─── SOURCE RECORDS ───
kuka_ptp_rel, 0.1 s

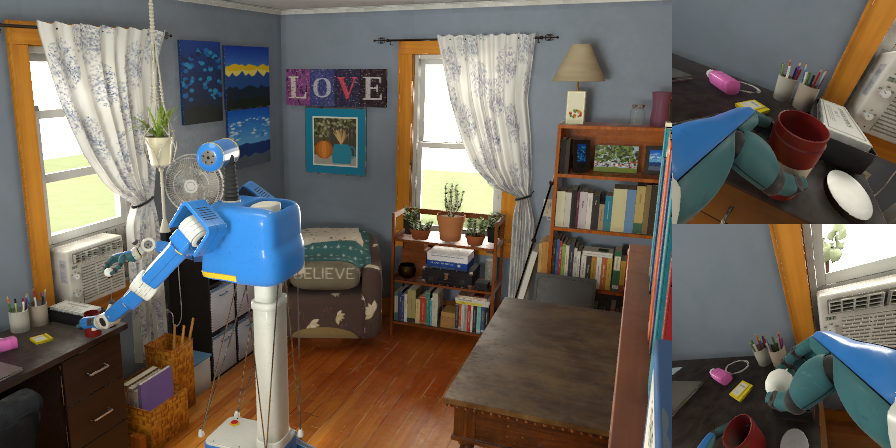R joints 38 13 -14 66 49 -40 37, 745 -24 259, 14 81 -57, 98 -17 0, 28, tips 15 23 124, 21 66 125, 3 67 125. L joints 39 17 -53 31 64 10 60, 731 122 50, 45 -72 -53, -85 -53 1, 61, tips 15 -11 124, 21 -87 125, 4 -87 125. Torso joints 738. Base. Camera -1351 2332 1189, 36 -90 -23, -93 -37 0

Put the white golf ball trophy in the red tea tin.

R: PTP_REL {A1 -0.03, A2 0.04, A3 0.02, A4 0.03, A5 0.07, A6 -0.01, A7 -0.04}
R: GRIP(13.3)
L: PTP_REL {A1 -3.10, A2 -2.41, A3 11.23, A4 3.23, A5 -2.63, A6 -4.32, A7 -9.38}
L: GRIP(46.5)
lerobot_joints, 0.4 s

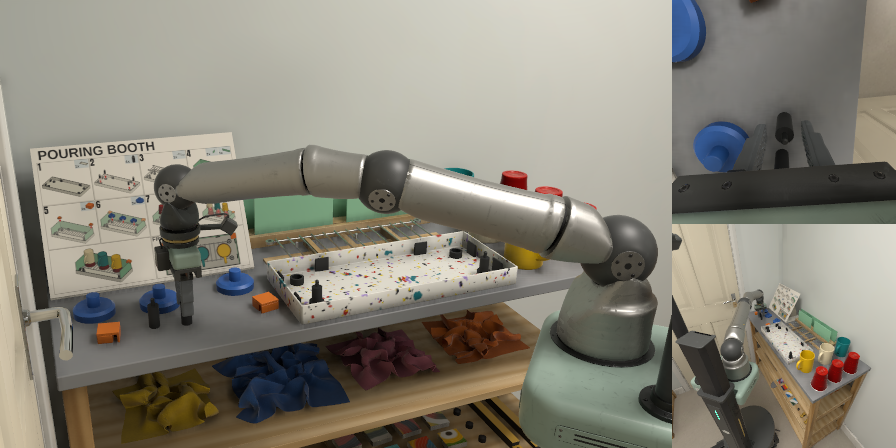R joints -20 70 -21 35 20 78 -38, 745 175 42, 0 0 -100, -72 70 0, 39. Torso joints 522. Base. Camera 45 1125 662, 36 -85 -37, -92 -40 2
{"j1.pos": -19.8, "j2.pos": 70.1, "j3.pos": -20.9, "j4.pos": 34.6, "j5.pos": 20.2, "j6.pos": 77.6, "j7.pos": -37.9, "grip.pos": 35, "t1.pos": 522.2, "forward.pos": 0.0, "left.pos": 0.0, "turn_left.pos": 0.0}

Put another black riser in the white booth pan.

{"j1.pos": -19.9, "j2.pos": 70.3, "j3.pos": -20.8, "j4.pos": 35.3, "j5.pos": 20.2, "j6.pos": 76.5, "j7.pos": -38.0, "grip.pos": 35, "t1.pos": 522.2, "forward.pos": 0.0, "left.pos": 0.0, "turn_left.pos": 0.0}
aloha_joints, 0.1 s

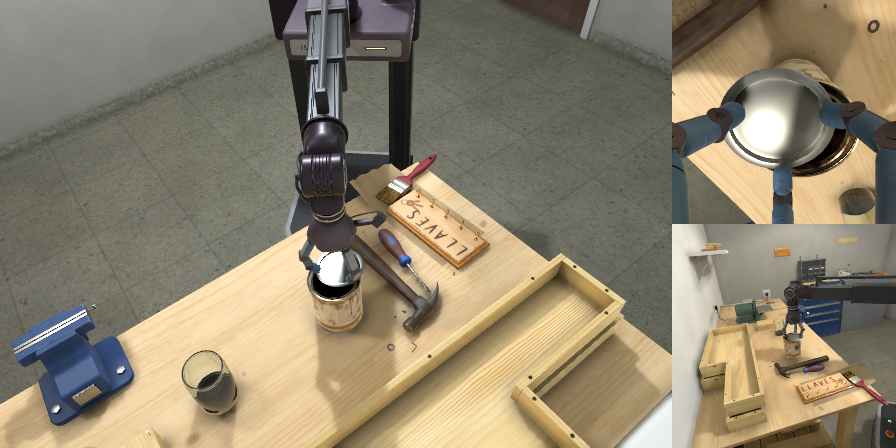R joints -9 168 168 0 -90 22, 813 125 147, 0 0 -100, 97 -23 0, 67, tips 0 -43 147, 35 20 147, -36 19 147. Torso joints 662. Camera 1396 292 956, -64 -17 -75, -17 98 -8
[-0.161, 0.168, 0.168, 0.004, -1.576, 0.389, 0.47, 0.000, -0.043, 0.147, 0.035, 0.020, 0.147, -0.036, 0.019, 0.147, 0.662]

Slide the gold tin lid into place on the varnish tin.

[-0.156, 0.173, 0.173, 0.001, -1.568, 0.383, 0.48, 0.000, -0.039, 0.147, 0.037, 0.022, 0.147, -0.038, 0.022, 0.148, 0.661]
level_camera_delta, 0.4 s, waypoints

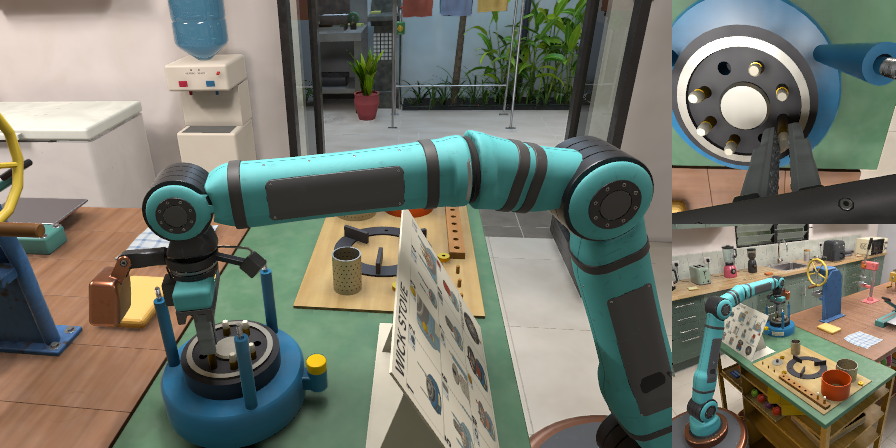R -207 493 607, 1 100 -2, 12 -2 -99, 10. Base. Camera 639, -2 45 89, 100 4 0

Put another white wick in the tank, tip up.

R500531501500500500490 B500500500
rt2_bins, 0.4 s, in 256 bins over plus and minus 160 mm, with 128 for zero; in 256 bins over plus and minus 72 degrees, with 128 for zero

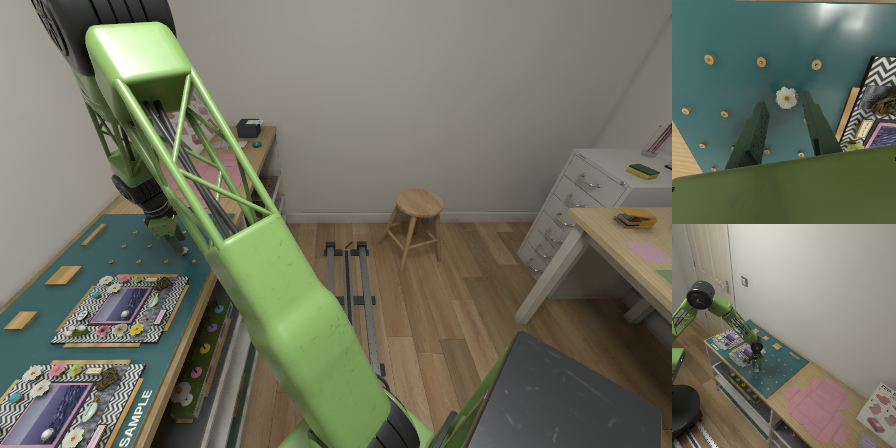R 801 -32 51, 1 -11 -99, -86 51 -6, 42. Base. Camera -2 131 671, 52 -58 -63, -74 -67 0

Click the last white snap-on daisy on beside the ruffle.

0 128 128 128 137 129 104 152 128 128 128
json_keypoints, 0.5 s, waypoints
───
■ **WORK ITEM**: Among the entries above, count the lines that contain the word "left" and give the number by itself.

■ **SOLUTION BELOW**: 2